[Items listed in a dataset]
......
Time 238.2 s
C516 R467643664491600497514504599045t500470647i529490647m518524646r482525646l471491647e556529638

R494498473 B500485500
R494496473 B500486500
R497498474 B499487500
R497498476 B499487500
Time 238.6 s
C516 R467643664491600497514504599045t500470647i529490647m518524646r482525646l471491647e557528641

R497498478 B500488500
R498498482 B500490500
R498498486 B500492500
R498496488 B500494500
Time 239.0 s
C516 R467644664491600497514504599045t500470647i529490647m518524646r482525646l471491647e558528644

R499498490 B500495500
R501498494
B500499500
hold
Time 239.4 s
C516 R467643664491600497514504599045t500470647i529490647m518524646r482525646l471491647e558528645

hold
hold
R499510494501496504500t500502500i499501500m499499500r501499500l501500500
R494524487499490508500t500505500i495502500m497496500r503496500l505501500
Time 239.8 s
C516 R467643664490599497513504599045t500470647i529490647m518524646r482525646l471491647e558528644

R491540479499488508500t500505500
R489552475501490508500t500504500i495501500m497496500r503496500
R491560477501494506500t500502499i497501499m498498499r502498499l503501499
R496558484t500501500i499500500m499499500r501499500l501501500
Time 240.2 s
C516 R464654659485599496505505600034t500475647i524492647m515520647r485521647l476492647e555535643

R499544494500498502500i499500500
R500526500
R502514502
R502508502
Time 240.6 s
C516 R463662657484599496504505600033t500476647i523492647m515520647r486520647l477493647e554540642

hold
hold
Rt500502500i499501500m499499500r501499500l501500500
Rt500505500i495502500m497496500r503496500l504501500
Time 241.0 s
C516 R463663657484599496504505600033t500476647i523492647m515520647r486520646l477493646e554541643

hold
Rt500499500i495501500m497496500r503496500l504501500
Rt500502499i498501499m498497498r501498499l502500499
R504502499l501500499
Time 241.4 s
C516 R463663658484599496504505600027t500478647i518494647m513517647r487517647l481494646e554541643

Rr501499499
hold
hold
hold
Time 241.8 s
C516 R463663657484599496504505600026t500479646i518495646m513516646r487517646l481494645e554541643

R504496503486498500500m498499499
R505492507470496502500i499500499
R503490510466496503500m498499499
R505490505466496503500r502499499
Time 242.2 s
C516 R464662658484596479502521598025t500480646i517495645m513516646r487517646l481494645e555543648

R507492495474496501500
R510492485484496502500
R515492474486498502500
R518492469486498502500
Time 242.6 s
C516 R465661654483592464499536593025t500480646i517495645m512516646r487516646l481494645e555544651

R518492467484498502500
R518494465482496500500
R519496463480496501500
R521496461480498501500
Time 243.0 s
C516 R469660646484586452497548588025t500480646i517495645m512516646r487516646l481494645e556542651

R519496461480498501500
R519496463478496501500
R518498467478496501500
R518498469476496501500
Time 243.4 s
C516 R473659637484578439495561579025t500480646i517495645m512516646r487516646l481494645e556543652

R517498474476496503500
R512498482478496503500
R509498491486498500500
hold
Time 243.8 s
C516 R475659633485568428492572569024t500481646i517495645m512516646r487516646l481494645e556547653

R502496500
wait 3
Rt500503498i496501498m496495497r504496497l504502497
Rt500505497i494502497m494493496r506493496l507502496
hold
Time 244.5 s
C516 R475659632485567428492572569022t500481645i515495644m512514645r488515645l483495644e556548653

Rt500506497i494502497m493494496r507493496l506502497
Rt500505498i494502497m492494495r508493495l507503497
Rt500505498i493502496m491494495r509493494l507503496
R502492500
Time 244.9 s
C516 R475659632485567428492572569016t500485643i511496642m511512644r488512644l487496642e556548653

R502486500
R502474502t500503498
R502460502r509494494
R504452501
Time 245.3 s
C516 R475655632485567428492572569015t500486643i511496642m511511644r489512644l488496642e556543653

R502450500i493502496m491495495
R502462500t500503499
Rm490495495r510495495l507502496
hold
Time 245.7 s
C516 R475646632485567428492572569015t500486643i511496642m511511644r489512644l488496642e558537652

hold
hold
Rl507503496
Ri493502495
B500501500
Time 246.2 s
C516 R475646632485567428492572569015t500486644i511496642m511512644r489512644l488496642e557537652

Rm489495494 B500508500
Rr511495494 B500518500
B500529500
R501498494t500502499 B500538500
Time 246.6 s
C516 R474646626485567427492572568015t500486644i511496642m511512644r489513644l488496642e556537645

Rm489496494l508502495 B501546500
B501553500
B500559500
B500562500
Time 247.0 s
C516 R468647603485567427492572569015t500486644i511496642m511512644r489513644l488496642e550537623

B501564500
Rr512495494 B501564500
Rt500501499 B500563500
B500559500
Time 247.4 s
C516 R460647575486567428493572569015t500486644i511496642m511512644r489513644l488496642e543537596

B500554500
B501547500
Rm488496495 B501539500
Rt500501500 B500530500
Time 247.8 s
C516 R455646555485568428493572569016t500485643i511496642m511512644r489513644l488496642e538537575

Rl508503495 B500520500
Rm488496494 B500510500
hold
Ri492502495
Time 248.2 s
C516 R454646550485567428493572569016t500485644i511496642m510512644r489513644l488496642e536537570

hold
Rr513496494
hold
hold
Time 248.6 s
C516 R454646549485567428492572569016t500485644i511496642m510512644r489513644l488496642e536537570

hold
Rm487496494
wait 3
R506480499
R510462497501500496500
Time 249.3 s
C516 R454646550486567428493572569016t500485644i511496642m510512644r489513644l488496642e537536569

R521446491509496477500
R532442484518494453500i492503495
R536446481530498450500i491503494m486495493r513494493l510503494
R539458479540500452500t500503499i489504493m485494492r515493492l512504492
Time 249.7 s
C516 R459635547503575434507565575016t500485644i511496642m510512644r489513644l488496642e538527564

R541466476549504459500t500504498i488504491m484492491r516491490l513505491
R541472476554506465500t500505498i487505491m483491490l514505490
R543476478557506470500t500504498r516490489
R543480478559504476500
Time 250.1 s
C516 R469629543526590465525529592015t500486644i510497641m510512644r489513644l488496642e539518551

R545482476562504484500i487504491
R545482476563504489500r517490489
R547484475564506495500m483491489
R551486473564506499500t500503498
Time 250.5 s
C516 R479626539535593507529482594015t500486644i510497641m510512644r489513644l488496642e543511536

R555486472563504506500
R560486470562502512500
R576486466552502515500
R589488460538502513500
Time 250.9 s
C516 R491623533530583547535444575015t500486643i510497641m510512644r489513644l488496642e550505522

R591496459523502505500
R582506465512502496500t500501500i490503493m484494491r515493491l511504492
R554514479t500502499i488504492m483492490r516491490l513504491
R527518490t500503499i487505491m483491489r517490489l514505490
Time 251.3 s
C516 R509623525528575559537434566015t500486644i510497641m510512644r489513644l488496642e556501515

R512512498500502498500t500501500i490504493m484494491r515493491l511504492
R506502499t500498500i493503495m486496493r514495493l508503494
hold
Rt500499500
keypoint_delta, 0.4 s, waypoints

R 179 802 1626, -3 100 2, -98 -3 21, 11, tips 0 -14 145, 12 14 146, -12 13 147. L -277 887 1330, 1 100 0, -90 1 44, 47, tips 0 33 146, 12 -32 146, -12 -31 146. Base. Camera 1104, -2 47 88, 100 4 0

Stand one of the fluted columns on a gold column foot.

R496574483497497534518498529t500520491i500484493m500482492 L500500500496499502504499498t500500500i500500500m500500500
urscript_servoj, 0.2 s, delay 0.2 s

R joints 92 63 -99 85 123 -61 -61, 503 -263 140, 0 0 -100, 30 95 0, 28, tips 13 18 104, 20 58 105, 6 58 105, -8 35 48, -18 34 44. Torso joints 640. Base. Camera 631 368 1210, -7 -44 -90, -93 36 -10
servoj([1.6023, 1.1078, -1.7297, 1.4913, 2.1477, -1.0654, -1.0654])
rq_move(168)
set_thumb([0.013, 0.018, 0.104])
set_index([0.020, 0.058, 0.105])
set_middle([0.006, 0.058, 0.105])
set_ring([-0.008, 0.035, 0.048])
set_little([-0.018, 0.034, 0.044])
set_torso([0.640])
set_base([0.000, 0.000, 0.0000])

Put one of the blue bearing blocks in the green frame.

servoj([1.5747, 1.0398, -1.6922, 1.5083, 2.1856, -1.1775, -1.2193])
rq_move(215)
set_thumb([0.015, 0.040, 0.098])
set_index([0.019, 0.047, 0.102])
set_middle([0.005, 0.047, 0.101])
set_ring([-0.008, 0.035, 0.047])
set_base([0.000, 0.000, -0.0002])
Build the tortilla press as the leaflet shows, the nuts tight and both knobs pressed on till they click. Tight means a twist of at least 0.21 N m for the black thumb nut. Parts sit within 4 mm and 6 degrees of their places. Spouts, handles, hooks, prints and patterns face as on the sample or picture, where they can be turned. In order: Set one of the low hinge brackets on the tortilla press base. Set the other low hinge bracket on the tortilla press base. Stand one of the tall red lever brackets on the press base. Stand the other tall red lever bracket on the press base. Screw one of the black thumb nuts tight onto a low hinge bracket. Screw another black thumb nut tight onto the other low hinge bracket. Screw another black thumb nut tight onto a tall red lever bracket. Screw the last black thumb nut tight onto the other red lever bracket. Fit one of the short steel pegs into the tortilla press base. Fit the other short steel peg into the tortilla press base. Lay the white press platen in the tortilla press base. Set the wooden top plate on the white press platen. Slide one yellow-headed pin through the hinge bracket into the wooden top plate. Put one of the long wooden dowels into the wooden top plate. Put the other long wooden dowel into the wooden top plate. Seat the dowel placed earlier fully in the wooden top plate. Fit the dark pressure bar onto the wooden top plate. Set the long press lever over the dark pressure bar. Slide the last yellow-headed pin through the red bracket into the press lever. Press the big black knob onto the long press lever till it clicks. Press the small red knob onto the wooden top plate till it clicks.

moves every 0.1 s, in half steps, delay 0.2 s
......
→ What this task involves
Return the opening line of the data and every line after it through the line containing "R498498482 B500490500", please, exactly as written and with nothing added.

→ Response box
Time 238.2 s
C516 R467643664491600497514504599045t500470647i529490647m518524646r482525646l471491647e556529638

R494498473 B500485500
R494496473 B500486500
R497498474 B499487500
R497498476 B499487500
Time 238.6 s
C516 R467643664491600497514504599045t500470647i529490647m518524646r482525646l471491647e557528641

R497498478 B500488500
R498498482 B500490500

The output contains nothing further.